Background:
Continuous upgrade process: Kubernetes 1.16.15 to 1.17.17,Kubernetes 1.17.17 to 1.18.20, and Kubernetes 1.18.20 to 1.19.12
Cluster configuration:
| The host name | system | ip |
|---|---|---|
| k8s-vip | slb | 10.0.0.37 |
| k8s-master-01 | centos7 | 10.0.0.41 |
| k8s-master-02 | centos7 | 10.0.0.34 |
| k8s-master-03 | centos7 | 10.0.0.26 |
| k8s-node-01 | centos7 | 10.0.0.36 |
| k8s-node-02 | centos7 | 10.0.0.83 |
| k8s-node-03 | centos7 | 10.0.0.40 |
| k8s-node-04 | centos7 | 10.0.0.49 |
| k8s-node-05 | centos7 | 10.0.0.45 |
| k8s-node-06 | centos7 | 10.0.0.18 |
1. Refer to official documentation
Reference: https://kubernetes.io/zh/docs/tasks/administer-cluster/kubeadm/kubeadm-upgrade/
2. Confirm the upgradable version and upgrade plan
yum list --showduplicates kubeadm --disableexcludes=kubernetesThe latest version of 1.20 is version 1.20.9-0. K8S-master-03 node should be upgraded first according to personal habits
3. Upgrade the K8S-master-03 node control plane
K8S-master-03 is still executed:
1. Yum upgrades the Kubernetes plugin
Yum install kubeadm-1.20.9-0 kubelet-1.20.9-0 kubectl-1.20.9-0 --disableexcludes=kubernetes
2. The vacated node checks whether the cluster can be upgraded
Still considered a refresher drain command:
kubectl drain k8s-master-03 --ignore-daemonsets
sudo kubeadm upgrade plan
3. Upgrade to 1.20.9
Kubeadm upgrade the apply 1.20.9
[root@k8s-master-03 ~]# sudo systemctl daemon-reload [root@k8s-master-03 ~]# sudo systemctl restart kubelet [root@k8s-master-03 ~]# kubectl uncordon k8s-master-03 node/k8s-master-03 uncordoned [root@k8s-master-03 ~]# kubectl get nodes [root@k8s-master-03 ~]# kubectl get pods -n kube-system
4. Upgrade other control plane (K8S-master-01 K8S-master-02)

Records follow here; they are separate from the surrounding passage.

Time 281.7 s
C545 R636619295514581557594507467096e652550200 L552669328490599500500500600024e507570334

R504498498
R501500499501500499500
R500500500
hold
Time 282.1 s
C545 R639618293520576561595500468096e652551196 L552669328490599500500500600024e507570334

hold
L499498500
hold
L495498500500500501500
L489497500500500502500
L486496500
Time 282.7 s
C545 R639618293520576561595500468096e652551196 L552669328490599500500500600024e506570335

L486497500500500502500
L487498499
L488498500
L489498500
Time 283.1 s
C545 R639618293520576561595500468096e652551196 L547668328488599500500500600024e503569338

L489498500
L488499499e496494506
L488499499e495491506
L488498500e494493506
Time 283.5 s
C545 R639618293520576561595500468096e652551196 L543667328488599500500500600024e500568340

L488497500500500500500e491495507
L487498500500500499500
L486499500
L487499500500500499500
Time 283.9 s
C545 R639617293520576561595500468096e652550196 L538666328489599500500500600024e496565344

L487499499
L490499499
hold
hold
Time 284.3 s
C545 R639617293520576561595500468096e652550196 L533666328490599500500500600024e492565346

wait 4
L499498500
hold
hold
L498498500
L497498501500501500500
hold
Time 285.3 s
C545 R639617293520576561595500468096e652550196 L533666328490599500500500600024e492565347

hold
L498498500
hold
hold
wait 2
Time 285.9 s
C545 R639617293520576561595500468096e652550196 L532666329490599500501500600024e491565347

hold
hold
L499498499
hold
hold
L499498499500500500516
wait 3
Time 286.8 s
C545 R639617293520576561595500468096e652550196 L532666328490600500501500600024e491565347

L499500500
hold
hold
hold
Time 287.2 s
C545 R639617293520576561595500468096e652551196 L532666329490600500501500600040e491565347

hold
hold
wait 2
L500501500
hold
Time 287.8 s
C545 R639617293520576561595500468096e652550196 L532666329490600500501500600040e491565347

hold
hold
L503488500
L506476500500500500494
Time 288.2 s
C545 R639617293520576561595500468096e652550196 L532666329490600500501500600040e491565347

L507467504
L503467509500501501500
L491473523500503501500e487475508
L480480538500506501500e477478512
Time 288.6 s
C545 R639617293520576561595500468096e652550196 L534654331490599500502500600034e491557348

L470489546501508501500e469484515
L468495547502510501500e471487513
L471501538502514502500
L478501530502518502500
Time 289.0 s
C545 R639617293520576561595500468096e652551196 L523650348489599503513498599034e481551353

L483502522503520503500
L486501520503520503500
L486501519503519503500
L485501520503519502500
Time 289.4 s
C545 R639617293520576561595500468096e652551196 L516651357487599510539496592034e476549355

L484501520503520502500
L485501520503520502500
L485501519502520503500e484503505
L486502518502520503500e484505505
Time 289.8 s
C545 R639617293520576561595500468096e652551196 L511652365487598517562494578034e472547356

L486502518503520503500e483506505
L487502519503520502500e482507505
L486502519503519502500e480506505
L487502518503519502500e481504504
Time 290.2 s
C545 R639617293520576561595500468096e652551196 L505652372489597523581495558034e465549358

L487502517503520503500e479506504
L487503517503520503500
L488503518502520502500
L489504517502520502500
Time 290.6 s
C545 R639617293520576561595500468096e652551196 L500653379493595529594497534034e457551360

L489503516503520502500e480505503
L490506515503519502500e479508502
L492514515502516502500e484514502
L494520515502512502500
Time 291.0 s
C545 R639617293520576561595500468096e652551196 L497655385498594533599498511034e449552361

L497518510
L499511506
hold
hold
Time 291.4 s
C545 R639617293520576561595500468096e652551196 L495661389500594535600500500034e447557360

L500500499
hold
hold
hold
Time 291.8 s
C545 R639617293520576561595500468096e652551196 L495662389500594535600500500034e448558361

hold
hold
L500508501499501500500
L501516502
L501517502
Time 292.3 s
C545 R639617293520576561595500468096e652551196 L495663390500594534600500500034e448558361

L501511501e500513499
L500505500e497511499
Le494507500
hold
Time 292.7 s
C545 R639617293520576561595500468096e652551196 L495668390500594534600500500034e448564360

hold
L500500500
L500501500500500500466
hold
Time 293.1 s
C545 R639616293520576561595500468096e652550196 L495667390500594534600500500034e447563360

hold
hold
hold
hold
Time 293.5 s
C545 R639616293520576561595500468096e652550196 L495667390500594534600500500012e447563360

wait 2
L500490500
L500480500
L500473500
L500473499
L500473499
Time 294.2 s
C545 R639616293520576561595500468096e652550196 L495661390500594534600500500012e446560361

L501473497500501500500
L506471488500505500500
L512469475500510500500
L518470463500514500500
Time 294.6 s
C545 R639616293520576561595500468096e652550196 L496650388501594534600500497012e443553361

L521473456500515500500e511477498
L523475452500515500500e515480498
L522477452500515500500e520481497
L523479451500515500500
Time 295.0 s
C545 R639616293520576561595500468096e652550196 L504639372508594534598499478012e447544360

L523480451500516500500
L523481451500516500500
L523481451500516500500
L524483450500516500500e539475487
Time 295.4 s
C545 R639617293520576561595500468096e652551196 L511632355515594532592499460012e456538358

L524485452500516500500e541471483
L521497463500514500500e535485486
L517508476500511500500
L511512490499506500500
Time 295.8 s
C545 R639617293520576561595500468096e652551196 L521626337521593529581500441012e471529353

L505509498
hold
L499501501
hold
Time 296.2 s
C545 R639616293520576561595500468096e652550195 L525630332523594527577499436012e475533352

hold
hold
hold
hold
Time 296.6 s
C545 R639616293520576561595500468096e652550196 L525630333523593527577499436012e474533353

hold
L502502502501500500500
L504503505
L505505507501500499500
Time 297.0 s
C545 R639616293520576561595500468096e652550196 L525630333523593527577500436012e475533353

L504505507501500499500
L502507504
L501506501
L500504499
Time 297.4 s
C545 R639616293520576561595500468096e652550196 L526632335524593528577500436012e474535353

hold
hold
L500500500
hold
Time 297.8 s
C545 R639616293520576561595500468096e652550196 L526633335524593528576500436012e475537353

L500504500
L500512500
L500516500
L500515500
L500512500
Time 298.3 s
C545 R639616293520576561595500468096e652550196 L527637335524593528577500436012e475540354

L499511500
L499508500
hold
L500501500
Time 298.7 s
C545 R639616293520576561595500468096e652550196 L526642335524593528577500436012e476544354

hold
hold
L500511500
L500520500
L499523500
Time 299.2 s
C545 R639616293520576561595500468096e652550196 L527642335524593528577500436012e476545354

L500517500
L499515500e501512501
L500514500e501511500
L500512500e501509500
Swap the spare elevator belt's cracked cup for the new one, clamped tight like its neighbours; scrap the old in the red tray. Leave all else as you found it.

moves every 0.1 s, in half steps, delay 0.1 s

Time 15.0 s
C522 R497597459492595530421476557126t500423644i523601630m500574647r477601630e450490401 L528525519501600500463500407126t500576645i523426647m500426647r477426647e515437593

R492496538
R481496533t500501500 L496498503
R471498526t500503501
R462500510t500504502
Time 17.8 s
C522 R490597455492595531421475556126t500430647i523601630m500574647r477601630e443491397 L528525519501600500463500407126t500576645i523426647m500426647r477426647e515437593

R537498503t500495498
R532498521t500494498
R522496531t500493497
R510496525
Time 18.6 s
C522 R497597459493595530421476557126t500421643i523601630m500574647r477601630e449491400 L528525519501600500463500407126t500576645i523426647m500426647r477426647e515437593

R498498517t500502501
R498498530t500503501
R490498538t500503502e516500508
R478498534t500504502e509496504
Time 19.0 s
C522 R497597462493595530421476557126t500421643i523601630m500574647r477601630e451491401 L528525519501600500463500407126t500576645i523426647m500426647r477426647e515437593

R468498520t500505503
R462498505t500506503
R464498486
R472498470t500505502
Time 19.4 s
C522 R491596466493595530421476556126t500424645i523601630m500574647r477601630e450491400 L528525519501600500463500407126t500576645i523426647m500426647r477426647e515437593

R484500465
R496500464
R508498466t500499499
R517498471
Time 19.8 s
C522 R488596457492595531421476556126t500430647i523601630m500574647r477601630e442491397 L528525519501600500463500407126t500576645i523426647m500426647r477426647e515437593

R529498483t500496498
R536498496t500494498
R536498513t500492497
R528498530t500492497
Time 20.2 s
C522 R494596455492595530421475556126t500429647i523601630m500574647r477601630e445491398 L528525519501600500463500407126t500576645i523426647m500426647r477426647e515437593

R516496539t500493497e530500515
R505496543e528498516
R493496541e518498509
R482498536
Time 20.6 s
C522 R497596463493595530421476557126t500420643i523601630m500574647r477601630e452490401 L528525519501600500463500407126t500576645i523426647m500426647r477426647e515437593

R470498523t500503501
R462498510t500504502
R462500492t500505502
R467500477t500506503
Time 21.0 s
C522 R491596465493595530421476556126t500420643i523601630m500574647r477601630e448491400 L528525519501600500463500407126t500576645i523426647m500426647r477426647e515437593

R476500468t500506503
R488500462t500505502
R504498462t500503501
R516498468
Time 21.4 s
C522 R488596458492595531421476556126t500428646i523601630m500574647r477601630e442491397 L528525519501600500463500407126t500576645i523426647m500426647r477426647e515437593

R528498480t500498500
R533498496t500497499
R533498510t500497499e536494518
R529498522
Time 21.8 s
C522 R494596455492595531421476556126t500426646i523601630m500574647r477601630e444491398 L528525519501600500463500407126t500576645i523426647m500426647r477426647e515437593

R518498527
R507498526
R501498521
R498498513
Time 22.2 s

Yum install kubeadm-1.20.9-0 kubelet-1.20.9-0 kubectl-1.20.9-0 --disableexcludes=kubernetes sudo kubeadm upgrade node sudo systemctl daemon-reload sudo systemctl restart kubelet
5. Work node upgrade
Yum install kubeadm-1.20.9-0 kubelet-1.20.9-0 kubectl-1.20.9-0 --disableexcludes=kubernetes sudo kubeadm upgrade node sudo systemctl daemon-reload sudo systemctl restart kubeletNote: there is no empty node for individuals, depending on their needs
6. Verify the upgrade
kubectl get nodes
7. Others — V1.20.0 disables key Inks
Since my Prometheus Oprator is a branch of 0.4, I’m ready to uninstall and reinstall. The version gap is too wide. Now you don’t want to branch out and use the mainline version: install Prometheus-Oprator in Kubernetes 1.20.5. There is no problem with the basic process, but there is one problem: I used NFS to upgrade my StorageClass cluster to Kubernetes1.16:
kubectl get sc
The last
kubectl get pods -n monitoring
kubectl logs -f prometheus-operator-84dc795dc8-lkl5r -n monitoring
Look at the key words:
Additional seems to be an automatic discovery configuration, right?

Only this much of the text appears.